As regular CFZ-watchers will know, for some time Corinna has been doing a column for Animals & Men and a regular segment on On The Track... particularly about out-of-place birds and rare vagrants. There seem to be more and more bird stories from all over the world hitting the news these days so, to make room for them all - and to give them all equal and worthy coverage - she has set up this new blog to cover all things feathery and Fortean.

Thursday 17 January 2013

Lower bird species numbers attributed to two-year drought

Wednesday, January 16, 2013 1:06 AM CST

The drought affecting South Texas during the past two years has had an impact on area bird populations according to numbers from the Dec. 28 Christmas Bird Count. According to Rockport Christmas Bird County compiler Claudia Dorn, 31 adults and 11 young people participated in the all-day count. This year, 150 different species were counted, down from last year’s total of 172.

“We had a good turnout with participants,” said Dorn. “A couple of years ago we had a hard time getting enough participants so it was nice to see so many people helping. We had fourth and fifth graders helping in Area B under the tutelage of Bron Rorex and Martha McLeod.”

With the good participation numbers the count area was divided into seven sectors. “We covered the area from Newcomb Point in Lamar to FM 188 and into Bayside,” said Dorn

Dorn recalled best birds by area as follows:
• Area A (from Newcomb Point, both sides of Copano Bay to Myrtle Street in Fulton):  Common Goldeneye, Ring necked Duck, Kiskadee, Coopers Hawk, and Seaside Sparrow.

 • Area B (Including Little Bay and Rockport Beach):  Mallard, Merlin, Sharp-shinned Hawk, Black-chinned Hummingbird, eight Couch’s Kingbirds, Great Horned Owl, and Pine Warbler.

 • Area C (South of Rockport Beach Park to Shell Ridge Road and across to the Country Club area):  14 Common Loons, Eared Grebe, Anhinga, more than 2,000 Pintails, more than 10,000 Redheads, Ruddy Duck, Clapper Rail, eight Belted Kingfishers.

 • Area D (including Salt Lake and Cape Valero):  Harris’ Sparrow.

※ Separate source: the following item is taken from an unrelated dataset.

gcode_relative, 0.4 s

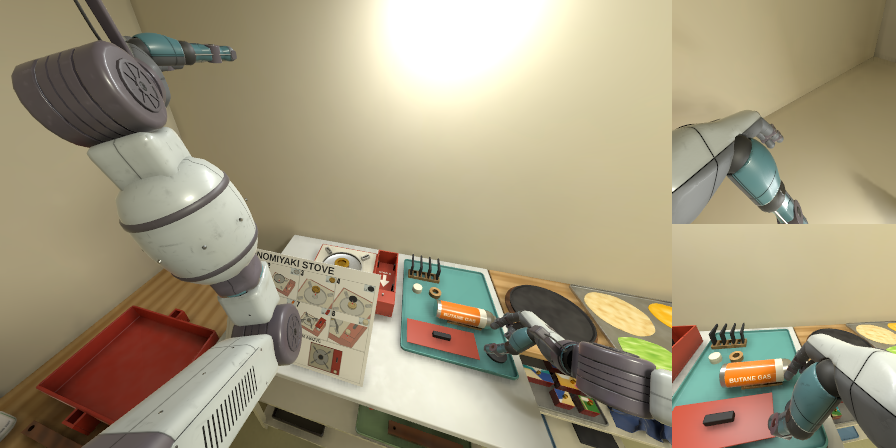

 • Area E (from Cape Valero and FM 188 to the Port Bay Bridge):  Widgeon, Bufflehead, 55 Green wing teal, nine Little Blue Heron, 12 White-faced Ibis, Common Paraque, Yellow–bellied Sapsucker, Brown Thrasher, White crowned Sparrow.

• Area F (from Port Bay north of 188 to Bayside) : 13 Red-breasted Mergansers, White-tailed Hawk, Merlin, Peregrine, Western and Least Sandpipers, Gull billed tern, Roadrunner, Tree Swallow, American Pipit, 80 Savannah Sparrows.